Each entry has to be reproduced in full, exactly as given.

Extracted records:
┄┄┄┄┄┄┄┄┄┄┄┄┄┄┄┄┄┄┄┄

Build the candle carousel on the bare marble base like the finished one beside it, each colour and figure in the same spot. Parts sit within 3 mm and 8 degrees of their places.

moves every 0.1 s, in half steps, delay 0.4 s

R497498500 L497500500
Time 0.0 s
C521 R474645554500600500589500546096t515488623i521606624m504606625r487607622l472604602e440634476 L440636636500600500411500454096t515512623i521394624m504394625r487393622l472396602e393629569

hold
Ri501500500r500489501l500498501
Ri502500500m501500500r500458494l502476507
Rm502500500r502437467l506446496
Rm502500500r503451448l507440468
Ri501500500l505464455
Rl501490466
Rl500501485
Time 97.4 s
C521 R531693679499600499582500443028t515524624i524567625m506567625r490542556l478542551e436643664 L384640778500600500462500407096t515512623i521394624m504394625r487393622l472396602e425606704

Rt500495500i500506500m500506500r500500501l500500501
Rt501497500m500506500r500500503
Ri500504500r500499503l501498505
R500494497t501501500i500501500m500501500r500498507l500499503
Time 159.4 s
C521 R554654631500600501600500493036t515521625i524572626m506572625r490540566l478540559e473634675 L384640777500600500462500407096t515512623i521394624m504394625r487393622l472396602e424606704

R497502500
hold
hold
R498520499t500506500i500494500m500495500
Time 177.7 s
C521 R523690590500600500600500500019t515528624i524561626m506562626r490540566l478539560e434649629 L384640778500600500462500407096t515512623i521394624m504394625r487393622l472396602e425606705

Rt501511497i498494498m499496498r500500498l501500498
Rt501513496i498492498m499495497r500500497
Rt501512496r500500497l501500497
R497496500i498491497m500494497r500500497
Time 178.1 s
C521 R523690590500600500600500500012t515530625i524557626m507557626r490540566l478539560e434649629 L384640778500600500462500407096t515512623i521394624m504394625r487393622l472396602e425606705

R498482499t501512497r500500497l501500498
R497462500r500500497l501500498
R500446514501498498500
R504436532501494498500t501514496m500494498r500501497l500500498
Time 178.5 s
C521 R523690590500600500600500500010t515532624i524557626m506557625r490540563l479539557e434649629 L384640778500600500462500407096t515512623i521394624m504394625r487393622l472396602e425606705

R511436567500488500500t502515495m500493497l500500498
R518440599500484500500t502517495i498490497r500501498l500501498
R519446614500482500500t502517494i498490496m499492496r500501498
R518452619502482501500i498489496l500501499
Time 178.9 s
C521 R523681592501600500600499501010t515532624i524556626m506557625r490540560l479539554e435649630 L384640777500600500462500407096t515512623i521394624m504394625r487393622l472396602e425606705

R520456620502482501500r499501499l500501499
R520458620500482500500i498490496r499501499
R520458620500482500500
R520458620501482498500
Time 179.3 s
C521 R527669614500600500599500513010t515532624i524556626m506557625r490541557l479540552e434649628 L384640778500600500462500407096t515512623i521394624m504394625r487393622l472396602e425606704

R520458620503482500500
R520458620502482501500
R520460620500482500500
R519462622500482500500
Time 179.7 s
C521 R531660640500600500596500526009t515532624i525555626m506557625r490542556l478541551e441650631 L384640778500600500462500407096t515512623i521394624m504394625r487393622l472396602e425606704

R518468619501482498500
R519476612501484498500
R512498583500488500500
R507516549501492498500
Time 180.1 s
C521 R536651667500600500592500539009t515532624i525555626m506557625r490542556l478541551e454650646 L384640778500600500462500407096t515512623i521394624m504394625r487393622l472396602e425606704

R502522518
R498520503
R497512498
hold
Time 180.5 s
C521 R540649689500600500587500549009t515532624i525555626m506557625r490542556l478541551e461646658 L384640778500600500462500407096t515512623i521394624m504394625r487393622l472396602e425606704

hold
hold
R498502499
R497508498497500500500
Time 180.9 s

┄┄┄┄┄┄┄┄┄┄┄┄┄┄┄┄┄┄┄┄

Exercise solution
Build the candle carousel on the bare marble base like the finished one beside it, each colour and figure in the same spot. Parts sit within 3 mm and 8 degrees of their places.

moves every 0.1 s, in half steps, delay 0.4 s

R497498500 L497500500
Time 0.0 s
C521 R474645554500600500589500546096t515488623i521606624m504606625r487607622l472604602e440634476 L440636636500600500411500454096t515512623i521394624m504394625r487393622l472396602e393629569

hold
Ri501500500r500489501l500498501
Ri502500500m501500500r500458494l502476507
Rm502500500r502437467l506446496
Rm502500500r503451448l507440468
Ri501500500l505464455
Rl501490466
Rl500501485
Time 97.4 s
C521 R531693679499600499582500443028t515524624i524567625m506567625r490542556l478542551e436643664 L384640778500600500462500407096t515512623i521394624m504394625r487393622l472396602e425606704

Rt500495500i500506500m500506500r500500501l500500501
Rt501497500m500506500r500500503
Ri500504500r500499503l501498505
R500494497t501501500i500501500m500501500r500498507l500499503
Time 159.4 s
C521 R554654631500600501600500493036t515521625i524572626m506572625r490540566l478540559e473634675 L384640777500600500462500407096t515512623i521394624m504394625r487393622l472396602e424606704

R497502500
hold
hold
R498520499t500506500i500494500m500495500
Time 177.7 s
C521 R523690590500600500600500500019t515528624i524561626m506562626r490540566l478539560e434649629 L384640778500600500462500407096t515512623i521394624m504394625r487393622l472396602e425606705

Rt501511497i498494498m499496498r500500498l501500498
Rt501513496i498492498m499495497r500500497
Rt501512496r500500497l501500497
R497496500i498491497m500494497r500500497
Time 178.1 s
C521 R523690590500600500600500500012t515530625i524557626m507557626r490540566l478539560e434649629 L384640778500600500462500407096t515512623i521394624m504394625r487393622l472396602e425606705

R498482499t501512497r500500497l501500498
R497462500r500500497l501500498
R500446514501498498500
R504436532501494498500t501514496m500494498r500501497l500500498
Time 178.5 s
C521 R523690590500600500600500500010t515532624i524557626m506557625r490540563l479539557e434649629 L384640778500600500462500407096t515512623i521394624m504394625r487393622l472396602e425606705

R511436567500488500500t502515495m500493497l500500498
R518440599500484500500t502517495i498490497r500501498l500501498
R519446614500482500500t502517494i498490496m499492496r500501498
R518452619502482501500i498489496l500501499
Time 178.9 s
C521 R523681592501600500600499501010t515532624i524556626m506557625r490540560l479539554e435649630 L384640777500600500462500407096t515512623i521394624m504394625r487393622l472396602e425606705

R520456620502482501500r499501499l500501499
R520458620500482500500i498490496r499501499
R520458620500482500500
R520458620501482498500
Time 179.3 s
C521 R527669614500600500599500513010t515532624i524556626m506557625r490541557l479540552e434649628 L384640778500600500462500407096t515512623i521394624m504394625r487393622l472396602e425606704

R520458620503482500500
R520458620502482501500
R520460620500482500500
R519462622500482500500
Time 179.7 s
C521 R531660640500600500596500526009t515532624i525555626m506557625r490542556l478541551e441650631 L384640778500600500462500407096t515512623i521394624m504394625r487393622l472396602e425606704

R518468619501482498500
R519476612501484498500
R512498583500488500500
R507516549501492498500
Time 180.1 s
C521 R536651667500600500592500539009t515532624i525555626m506557625r490542556l478541551e454650646 L384640778500600500462500407096t515512623i521394624m504394625r487393622l472396602e425606704

R502522518
R498520503
R497512498
hold
Time 180.5 s
C521 R540649689500600500587500549009t515532624i525555626m506557625r490542556l478541551e461646658 L384640778500600500462500407096t515512623i521394624m504394625r487393622l472396602e425606704

hold
hold
R498502499
R497508498497500500500
Time 180.9 s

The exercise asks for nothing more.